1.03.2006

2005: The aspens will already be turning. They turn in clusters, because their roots connect them.


I saw 41 theatrically released movies in 2005 (not all of them in the theater, my budget-watching friend). Here is the crème de la crème of individual performances. Full movie list tomorrow.

Best Performance:

1. Heath Ledger (Brokeback Mountain)
Ledger delivers on the promise and gives the swooning, hunky performance his clusters of female fans have been pining for. Wait, what’s that? Oh …
2. Joseph Gordon-Levitt (Mysterious Skin)
Who knew the kid from 3rd Rock would make such a convincing street hustler? Director Gregg Araki, apparently.
3. Steve Carell (The 40-Year-Old Virgin)
Fresh off his loony performance comes another hilarious role, both warm and masochistic.
4. Philip Seymour Hoffman (Capote)
Classic Oscar-bait – he cries! he lisps! he’s gay! – but in the best way. (And now that PSH has played Lester Bangs and Truman Capote, which legendary 20th century writer should he play next? My vote's for Gabriel Garcia Lorca. [Bonus: Did anyone else notice that this is the second movie where Chris Cooper played a character interviewed by a New Yorker writer?

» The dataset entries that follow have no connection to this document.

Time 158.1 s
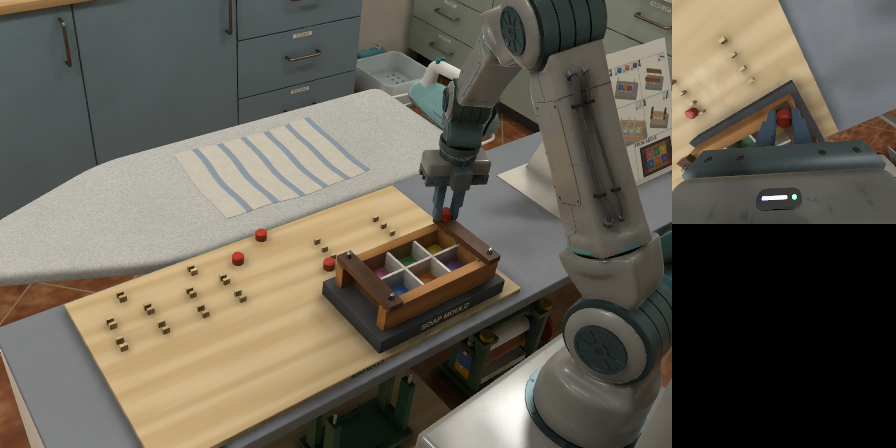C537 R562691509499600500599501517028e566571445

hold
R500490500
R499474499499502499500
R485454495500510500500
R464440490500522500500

Two hugs to whomever can name the other.])
5. Reese Witherspoon (Walk the Line)
In a year of weak female lead performances (and with apologies to Felicity Huffman), Witherspoon’s June Carter breathed life into the stuffy biopic genre.

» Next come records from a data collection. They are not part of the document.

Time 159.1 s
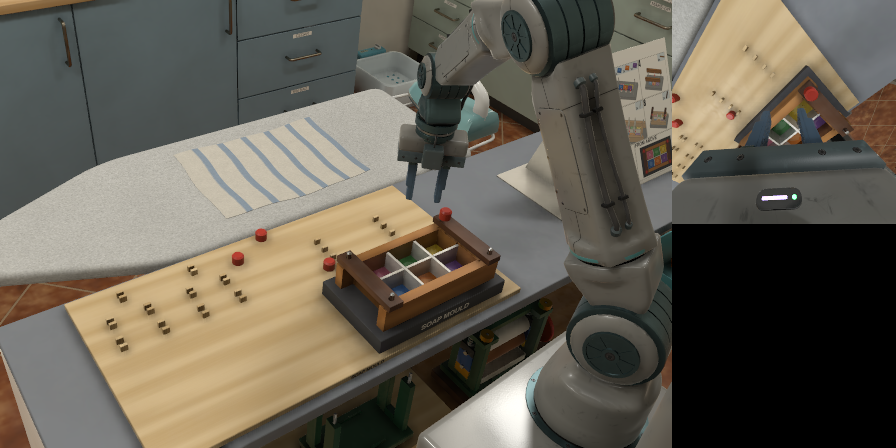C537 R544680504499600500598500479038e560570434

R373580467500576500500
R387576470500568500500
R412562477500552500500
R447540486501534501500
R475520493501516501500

Best Supporting Performance:

1. Maria Bello (A History of Violence)
One of the best one-scene transformations since Naomi Watts’ audition in Mulholland Drive.
2. Jeff Daniels (The Squid and the Whale)
Great in the role of me at 50.
3. Rachel Weisz (The Constant Gardener)
A real scene-stealer in a movie about how her husband just won’t stop gardening.
4. Levon Helm (The Three Burials of Melquiades Estrada)
Without revealing too much, the scene where Helm – playing a blind old man who listens to Mexican radio despite knowing no Spanish – begs Tommy Lee Jones to do him a favor is heartbreaking. Bonus: A pretty mean drummer.
5. Peter Sarsgaard (Jarhead)
In a mess of a movie, he gives the one performance that makes a beeline to the movie’s point: War’s unique hell of waiting.
6. Jake Gyllenhaal’s mustache (Brokeback Mountain)
Self-explanatory.

Best Cinematography:


1. 2046

Wong Kar-Wai is a god among visual stylists.
2. Good Night, and Good Luck.
Robert Elswit’s smoky black-and-white brilliantly underscore a movie about the difficulty of choosing right over wrong.
3. The Three Burials of Melquiades Estrada
You have to be doing something right to make me thirsty for a damned Tecate.
4. The New World
One shot as an example: You see the tops of trees, a forest. It is perfectly still. Until there is a ripple – it’s actually a reflection in the water. Amazing.
5. The Constant Gardener
The whole overexposed, white-out look is in danger of becoming a cliché. But this movie did it right.

2 Comments:

At 11:58 PM , Anne said...

Adaptation?

 
At 2:57 PM , RICK said...

Jeff Daniels in "Squid..." is you at 50. That me me laugh out loud. Seriously.